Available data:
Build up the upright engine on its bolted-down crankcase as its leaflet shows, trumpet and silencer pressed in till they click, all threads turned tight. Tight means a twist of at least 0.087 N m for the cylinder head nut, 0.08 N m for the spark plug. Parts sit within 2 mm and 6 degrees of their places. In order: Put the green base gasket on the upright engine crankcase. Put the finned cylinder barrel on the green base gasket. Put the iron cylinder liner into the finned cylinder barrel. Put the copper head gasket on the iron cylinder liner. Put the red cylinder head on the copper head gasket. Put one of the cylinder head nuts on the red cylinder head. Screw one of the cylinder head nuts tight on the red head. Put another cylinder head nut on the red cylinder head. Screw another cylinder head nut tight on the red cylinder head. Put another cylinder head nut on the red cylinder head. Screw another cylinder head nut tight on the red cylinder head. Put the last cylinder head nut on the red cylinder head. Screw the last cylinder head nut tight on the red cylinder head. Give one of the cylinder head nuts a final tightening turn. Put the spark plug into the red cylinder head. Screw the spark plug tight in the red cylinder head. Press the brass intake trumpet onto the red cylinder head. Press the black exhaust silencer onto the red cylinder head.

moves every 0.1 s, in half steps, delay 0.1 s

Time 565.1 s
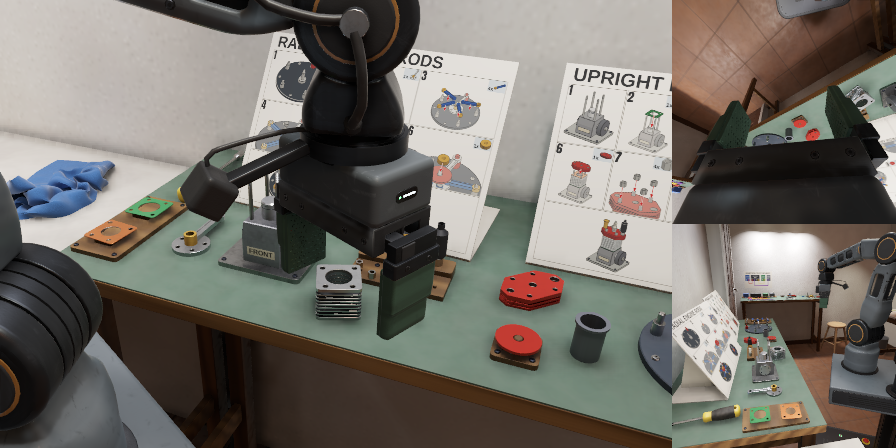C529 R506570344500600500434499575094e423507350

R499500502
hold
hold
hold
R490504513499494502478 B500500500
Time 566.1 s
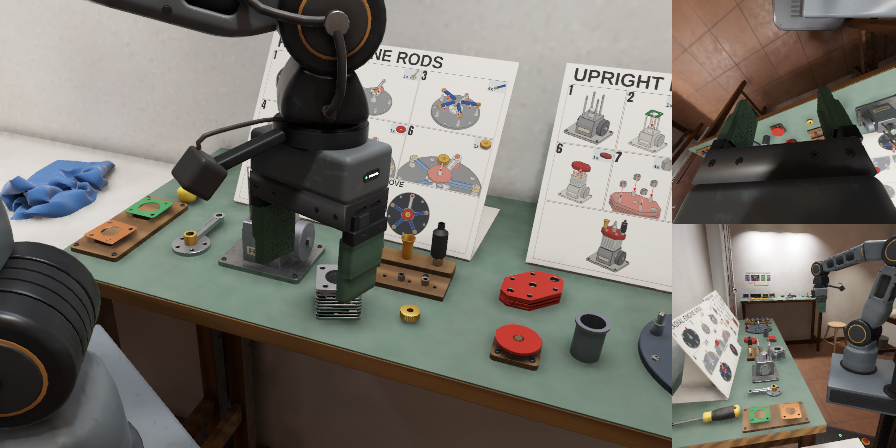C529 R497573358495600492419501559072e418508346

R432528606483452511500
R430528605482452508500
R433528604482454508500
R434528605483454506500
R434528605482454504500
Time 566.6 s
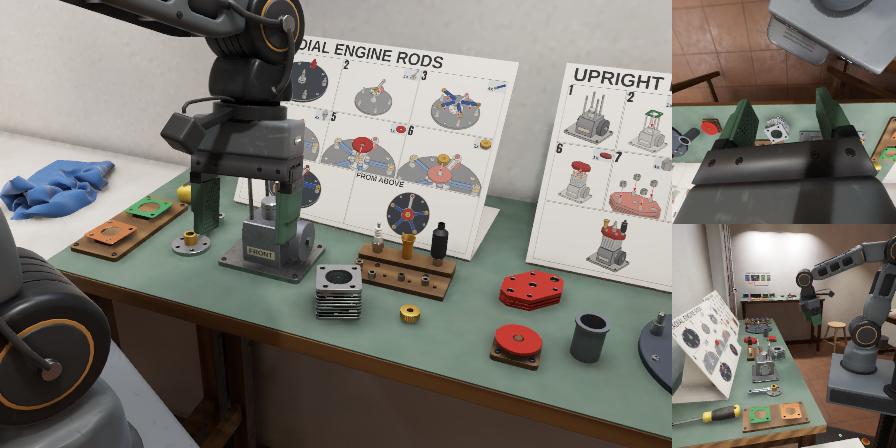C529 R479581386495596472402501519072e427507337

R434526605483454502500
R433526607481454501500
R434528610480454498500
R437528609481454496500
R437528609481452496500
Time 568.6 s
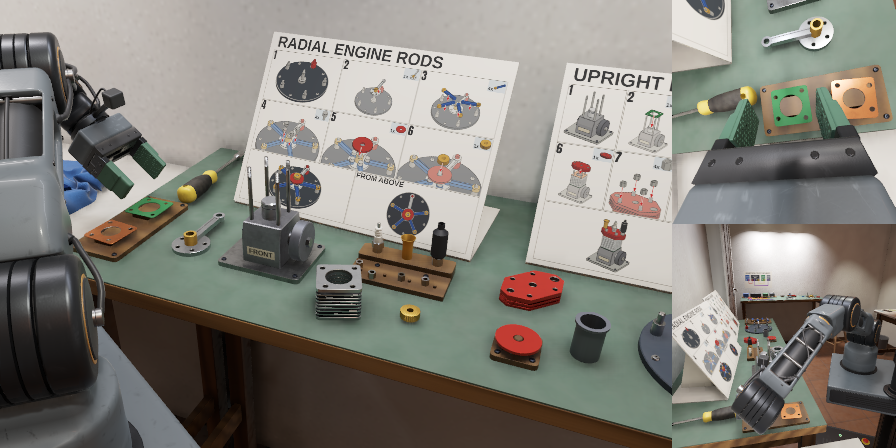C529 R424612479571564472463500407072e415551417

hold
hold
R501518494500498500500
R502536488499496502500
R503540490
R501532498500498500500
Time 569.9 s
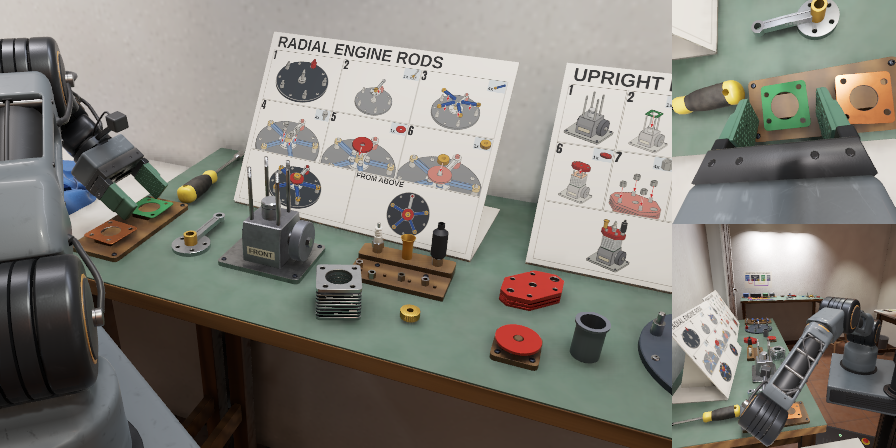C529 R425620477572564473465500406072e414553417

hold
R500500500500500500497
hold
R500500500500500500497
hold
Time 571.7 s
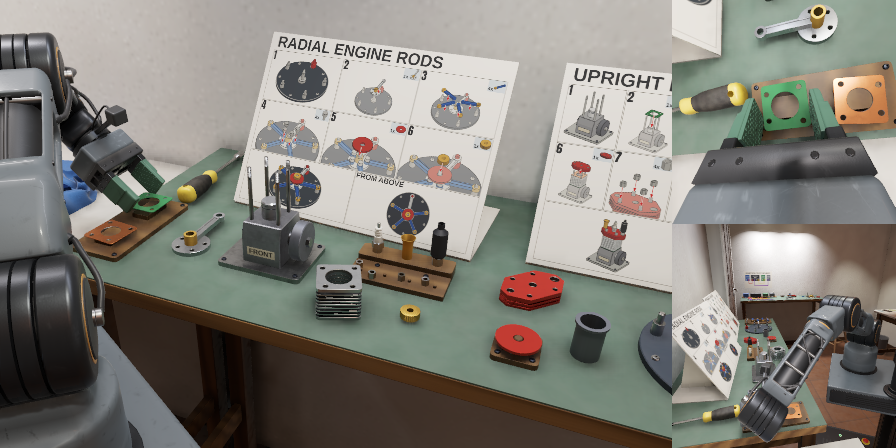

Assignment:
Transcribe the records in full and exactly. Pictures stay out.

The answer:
Build up the upright engine on its bolted-down crankcase as its leaflet shows, trumpet and silencer pressed in till they click, all threads turned tight. Tight means a twist of at least 0.087 N m for the cylinder head nut, 0.08 N m for the spark plug. Parts sit within 2 mm and 6 degrees of their places. In order: Put the green base gasket on the upright engine crankcase. Put the finned cylinder barrel on the green base gasket. Put the iron cylinder liner into the finned cylinder barrel. Put the copper head gasket on the iron cylinder liner. Put the red cylinder head on the copper head gasket. Put one of the cylinder head nuts on the red cylinder head. Screw one of the cylinder head nuts tight on the red head. Put another cylinder head nut on the red cylinder head. Screw another cylinder head nut tight on the red cylinder head. Put another cylinder head nut on the red cylinder head. Screw another cylinder head nut tight on the red cylinder head. Put the last cylinder head nut on the red cylinder head. Screw the last cylinder head nut tight on the red cylinder head. Give one of the cylinder head nuts a final tightening turn. Put the spark plug into the red cylinder head. Screw the spark plug tight in the red cylinder head. Press the brass intake trumpet onto the red cylinder head. Press the black exhaust silencer onto the red cylinder head.

moves every 0.1 s, in half steps, delay 0.1 s

Time 565.1 s
C529 R506570344500600500434499575094e423507350

R499500502
hold
hold
hold
R490504513499494502478 B500500500
Time 566.1 s
C529 R497573358495600492419501559072e418508346

R432528606483452511500
R430528605482452508500
R433528604482454508500
R434528605483454506500
R434528605482454504500
Time 566.6 s
C529 R479581386495596472402501519072e427507337

R434526605483454502500
R433526607481454501500
R434528610480454498500
R437528609481454496500
R437528609481452496500
Time 568.6 s
C529 R424612479571564472463500407072e415551417

hold
hold
R501518494500498500500
R502536488499496502500
R503540490
R501532498500498500500
Time 569.9 s
C529 R425620477572564473465500406072e414553417

hold
R500500500500500500497
hold
R500500500500500500497
hold
Time 571.7 s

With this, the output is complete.